Use Case: Update Apps without New App Relases
Image 5: Implementing Firebase with Google Tag Manager
Consider a gaming app marketer who wants to launch an event-specific campaign, like Halloween. The marketer wants to promote purchase of gaming merchandise of different characters from the app.
There are fixed release cycles for apps in an organization, and not usually consistent with external events. Google Tag Manager can deploy campaign-related tracking data without changes in the backend code. There is no need to release a new version.

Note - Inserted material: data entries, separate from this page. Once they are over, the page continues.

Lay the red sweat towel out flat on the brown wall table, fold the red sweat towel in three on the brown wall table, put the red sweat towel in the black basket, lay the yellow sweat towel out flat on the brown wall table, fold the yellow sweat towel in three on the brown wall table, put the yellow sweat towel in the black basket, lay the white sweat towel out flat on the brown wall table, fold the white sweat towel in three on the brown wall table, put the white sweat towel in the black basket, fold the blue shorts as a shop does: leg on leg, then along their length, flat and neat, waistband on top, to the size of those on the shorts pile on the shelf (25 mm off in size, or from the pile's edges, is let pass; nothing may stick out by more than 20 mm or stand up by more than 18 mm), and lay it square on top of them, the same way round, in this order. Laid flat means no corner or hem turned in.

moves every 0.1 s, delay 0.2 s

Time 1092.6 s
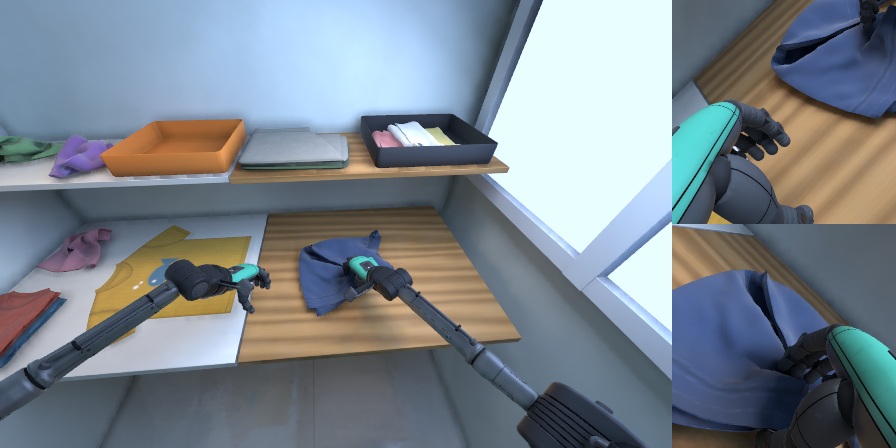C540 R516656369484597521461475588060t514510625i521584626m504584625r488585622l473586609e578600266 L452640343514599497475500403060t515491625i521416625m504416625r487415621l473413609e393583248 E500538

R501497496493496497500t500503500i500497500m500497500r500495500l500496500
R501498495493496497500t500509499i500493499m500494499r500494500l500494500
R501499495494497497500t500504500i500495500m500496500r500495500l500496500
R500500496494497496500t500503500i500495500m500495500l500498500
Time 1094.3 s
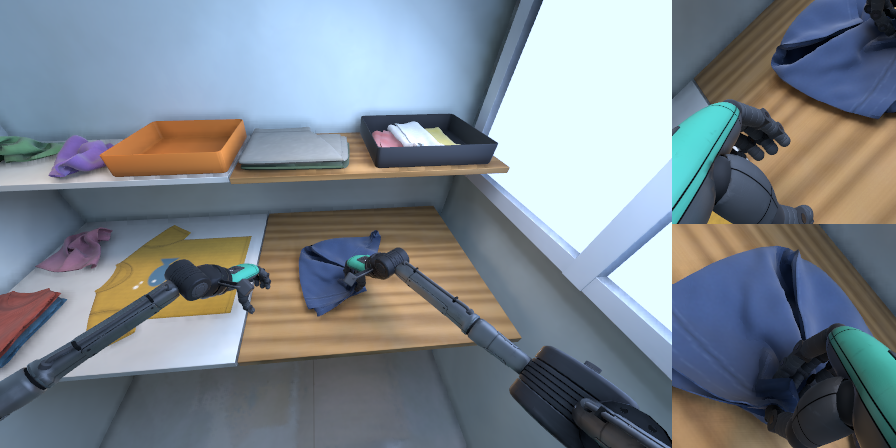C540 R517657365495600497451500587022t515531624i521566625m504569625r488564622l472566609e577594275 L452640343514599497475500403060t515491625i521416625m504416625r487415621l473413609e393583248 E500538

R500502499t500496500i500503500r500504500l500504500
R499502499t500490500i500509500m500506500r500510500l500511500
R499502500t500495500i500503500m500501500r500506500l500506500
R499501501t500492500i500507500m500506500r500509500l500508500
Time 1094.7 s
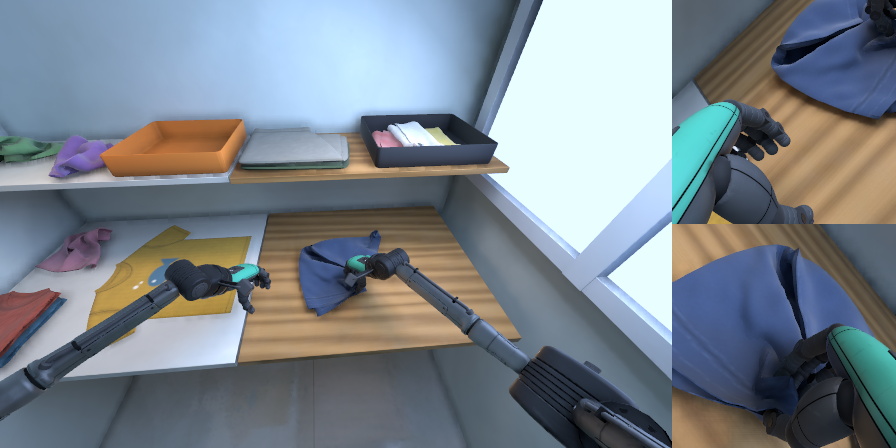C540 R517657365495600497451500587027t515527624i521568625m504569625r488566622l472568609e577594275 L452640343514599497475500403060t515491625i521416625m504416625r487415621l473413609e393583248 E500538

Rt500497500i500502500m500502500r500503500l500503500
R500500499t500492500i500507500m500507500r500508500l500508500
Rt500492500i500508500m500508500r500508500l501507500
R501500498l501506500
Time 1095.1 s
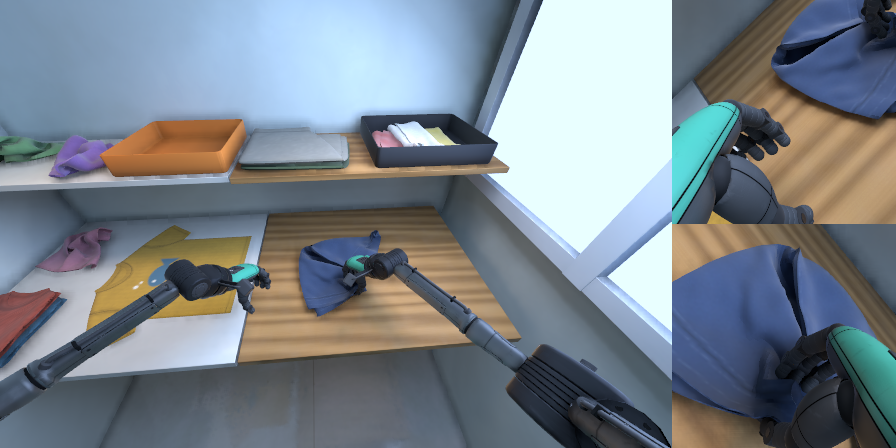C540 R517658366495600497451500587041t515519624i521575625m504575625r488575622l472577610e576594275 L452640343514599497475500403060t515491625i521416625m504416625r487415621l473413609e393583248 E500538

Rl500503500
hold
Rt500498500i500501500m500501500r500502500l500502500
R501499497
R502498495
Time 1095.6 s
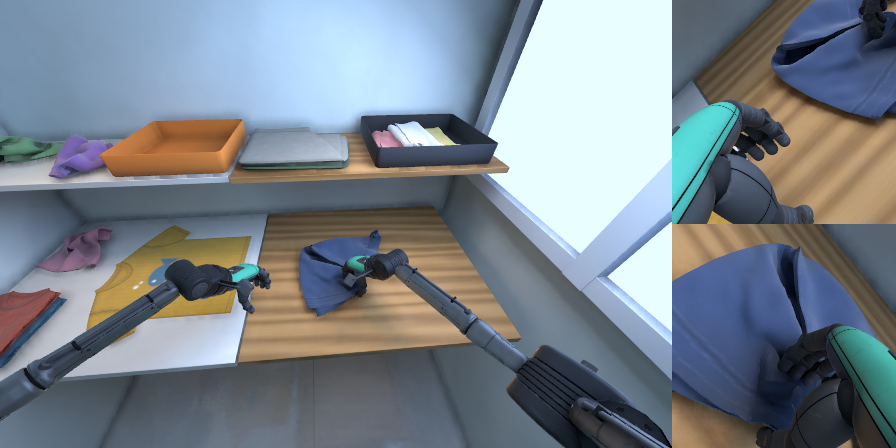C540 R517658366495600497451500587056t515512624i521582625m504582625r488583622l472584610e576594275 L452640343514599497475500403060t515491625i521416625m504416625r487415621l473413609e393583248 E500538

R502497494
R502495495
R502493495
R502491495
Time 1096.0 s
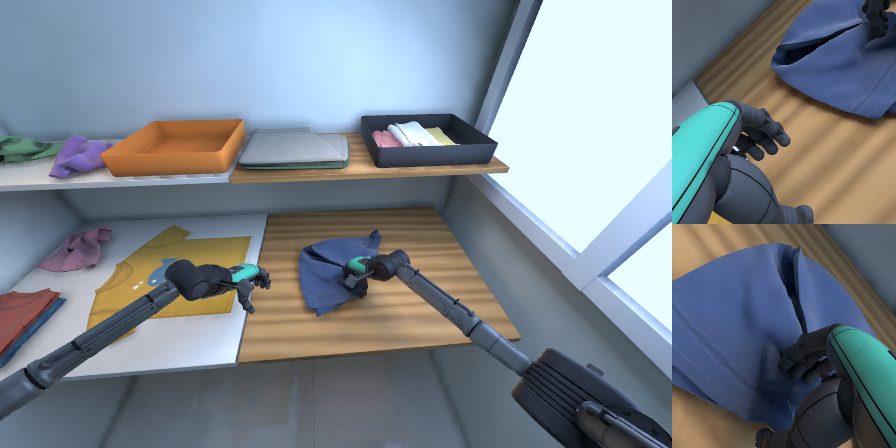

It is often difficult to manage data and understand trends using various analytical tools. These tools can enhance campaign performance, user behavior analysis and audience targeting. Google Analytics for Firebase helps address this challenge with its vast scope of features and reports. It combines your app user’s behavioral data with campaign performance to build valuable user segments and for future updates.
Lastly, one can leverage both analytical tools – Google Analytics 360 for mobile app and Google Analytics for Firebase. A smart Google Tag Manager implementation can help users with analysis and insights. Google tag manager combines two or more data sets and creates different types of generated reports. These reports can help you gain insights from mobile app data.